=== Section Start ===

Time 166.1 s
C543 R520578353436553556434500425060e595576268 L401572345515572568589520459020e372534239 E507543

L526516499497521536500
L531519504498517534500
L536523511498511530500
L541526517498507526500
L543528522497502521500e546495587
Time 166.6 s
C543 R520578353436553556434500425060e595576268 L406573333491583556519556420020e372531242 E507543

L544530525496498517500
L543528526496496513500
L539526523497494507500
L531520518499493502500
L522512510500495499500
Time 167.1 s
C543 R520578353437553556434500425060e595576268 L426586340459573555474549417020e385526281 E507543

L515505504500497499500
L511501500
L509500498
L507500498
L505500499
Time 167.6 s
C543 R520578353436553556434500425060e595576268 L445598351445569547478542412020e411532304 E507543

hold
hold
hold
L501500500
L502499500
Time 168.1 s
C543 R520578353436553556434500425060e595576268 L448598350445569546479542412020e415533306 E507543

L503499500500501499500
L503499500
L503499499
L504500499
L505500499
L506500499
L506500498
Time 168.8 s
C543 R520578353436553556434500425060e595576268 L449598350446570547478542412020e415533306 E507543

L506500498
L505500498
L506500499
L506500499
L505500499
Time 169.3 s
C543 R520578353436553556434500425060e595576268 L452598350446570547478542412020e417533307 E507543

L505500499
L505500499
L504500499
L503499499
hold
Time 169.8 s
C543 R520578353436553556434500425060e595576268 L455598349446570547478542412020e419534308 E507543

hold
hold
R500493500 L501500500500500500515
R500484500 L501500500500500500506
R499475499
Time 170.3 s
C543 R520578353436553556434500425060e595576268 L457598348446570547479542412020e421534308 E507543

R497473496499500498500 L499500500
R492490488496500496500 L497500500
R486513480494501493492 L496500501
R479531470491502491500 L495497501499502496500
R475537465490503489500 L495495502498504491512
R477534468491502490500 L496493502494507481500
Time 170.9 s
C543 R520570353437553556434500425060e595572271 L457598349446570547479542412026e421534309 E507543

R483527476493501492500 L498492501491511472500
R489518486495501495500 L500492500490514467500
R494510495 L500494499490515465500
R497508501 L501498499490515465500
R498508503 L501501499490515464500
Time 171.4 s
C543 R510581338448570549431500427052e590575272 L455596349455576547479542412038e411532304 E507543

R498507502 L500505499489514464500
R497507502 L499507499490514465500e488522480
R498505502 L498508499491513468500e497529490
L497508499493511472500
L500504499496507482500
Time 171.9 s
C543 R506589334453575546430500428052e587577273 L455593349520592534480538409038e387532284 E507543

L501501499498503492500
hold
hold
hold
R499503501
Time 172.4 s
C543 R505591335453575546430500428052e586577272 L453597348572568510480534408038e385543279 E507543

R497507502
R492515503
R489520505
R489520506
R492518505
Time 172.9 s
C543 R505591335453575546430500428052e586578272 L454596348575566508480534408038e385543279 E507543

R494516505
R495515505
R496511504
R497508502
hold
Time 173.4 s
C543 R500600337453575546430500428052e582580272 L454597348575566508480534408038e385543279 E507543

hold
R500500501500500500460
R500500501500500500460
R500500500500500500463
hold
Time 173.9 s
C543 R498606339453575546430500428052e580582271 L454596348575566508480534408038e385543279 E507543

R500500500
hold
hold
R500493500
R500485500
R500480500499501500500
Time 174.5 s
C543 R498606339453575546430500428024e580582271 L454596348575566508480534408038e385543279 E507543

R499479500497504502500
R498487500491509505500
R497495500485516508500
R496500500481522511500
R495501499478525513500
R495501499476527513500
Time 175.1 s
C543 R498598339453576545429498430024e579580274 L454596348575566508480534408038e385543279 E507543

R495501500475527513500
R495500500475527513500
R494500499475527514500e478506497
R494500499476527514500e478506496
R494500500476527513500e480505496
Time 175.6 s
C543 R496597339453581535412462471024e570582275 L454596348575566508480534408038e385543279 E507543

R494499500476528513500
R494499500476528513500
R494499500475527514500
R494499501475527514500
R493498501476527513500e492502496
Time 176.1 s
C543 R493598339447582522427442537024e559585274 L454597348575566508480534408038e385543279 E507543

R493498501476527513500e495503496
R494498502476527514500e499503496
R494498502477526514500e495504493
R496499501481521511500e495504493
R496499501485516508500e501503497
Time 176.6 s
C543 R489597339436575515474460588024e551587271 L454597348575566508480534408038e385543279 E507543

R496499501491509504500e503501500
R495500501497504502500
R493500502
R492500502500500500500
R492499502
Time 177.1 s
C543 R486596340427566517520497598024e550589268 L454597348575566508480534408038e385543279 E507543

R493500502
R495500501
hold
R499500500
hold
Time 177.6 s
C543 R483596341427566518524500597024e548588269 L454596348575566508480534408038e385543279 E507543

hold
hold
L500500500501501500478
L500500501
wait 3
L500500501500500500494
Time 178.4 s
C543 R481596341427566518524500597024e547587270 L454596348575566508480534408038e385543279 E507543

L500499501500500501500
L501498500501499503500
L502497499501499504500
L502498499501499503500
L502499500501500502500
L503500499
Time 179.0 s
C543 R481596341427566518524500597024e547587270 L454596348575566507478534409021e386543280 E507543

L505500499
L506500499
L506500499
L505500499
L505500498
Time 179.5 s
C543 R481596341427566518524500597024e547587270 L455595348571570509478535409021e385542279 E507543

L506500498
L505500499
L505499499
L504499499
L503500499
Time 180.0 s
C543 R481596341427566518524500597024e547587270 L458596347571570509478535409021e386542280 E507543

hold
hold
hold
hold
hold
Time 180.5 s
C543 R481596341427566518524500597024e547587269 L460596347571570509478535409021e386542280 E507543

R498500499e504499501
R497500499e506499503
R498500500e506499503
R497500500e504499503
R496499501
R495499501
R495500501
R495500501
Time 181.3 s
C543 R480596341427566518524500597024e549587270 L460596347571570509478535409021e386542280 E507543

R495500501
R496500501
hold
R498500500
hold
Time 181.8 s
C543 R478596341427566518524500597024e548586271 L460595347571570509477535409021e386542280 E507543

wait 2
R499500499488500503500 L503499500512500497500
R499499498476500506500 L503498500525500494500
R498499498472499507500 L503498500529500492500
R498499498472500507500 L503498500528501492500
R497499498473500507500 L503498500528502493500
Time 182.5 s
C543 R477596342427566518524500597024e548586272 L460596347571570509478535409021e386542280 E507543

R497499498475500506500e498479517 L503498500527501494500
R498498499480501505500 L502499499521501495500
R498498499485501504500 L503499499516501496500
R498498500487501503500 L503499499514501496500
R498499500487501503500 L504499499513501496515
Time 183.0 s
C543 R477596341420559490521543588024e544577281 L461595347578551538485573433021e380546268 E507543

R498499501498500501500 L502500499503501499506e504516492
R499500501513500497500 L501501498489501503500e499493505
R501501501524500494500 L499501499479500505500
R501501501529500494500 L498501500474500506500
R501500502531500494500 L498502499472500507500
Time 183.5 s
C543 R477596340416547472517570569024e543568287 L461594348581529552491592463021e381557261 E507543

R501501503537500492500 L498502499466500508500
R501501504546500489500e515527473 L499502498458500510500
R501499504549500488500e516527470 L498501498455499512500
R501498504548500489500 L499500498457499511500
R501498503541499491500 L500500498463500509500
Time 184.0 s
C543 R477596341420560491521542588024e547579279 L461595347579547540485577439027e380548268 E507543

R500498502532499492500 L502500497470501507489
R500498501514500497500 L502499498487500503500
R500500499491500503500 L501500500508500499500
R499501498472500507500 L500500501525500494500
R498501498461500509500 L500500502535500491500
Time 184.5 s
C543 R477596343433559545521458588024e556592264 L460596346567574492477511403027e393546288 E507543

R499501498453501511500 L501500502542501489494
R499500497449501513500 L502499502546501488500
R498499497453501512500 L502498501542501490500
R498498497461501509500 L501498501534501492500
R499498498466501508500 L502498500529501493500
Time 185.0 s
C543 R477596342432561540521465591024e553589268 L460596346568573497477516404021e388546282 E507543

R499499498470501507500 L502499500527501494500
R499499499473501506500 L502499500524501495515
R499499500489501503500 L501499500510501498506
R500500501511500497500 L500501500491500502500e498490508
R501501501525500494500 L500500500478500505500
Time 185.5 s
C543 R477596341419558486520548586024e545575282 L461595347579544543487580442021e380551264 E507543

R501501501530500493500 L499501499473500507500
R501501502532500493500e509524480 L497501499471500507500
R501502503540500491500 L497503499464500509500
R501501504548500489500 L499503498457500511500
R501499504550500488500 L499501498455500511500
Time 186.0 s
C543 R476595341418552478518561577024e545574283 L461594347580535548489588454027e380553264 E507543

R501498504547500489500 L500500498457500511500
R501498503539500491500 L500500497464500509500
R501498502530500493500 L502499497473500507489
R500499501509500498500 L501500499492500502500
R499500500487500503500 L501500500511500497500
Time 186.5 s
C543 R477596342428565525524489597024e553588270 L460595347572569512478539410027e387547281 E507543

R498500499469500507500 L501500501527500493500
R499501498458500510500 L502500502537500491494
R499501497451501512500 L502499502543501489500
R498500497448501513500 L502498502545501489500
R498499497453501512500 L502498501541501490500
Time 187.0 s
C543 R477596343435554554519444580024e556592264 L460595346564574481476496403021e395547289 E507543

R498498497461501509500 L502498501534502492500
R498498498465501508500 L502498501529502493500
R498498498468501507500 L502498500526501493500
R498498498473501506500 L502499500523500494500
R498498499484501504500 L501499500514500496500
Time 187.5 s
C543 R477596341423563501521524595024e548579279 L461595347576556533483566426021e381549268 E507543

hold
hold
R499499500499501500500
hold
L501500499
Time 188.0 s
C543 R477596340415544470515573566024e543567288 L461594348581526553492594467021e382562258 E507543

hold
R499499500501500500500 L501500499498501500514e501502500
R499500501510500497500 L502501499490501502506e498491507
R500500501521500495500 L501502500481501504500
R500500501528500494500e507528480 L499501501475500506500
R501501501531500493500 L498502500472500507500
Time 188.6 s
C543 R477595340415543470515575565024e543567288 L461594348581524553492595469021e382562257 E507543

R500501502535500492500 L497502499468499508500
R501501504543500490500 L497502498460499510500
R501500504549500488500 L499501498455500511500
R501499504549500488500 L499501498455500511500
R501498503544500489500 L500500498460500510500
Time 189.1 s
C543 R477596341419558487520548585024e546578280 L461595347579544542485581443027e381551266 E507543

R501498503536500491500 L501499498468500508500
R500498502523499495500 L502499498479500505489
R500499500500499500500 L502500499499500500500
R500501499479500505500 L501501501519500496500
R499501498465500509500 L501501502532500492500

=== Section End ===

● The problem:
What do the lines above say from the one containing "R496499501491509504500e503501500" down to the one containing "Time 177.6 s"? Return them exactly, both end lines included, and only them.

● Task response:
R496499501491509504500e503501500
R495500501497504502500
R493500502
R492500502500500500500
R492499502
Time 177.1 s
C543 R486596340427566517520497598024e550589268 L454597348575566508480534408038e385543279 E507543

R493500502
R495500501
hold
R499500500
hold
Time 177.6 s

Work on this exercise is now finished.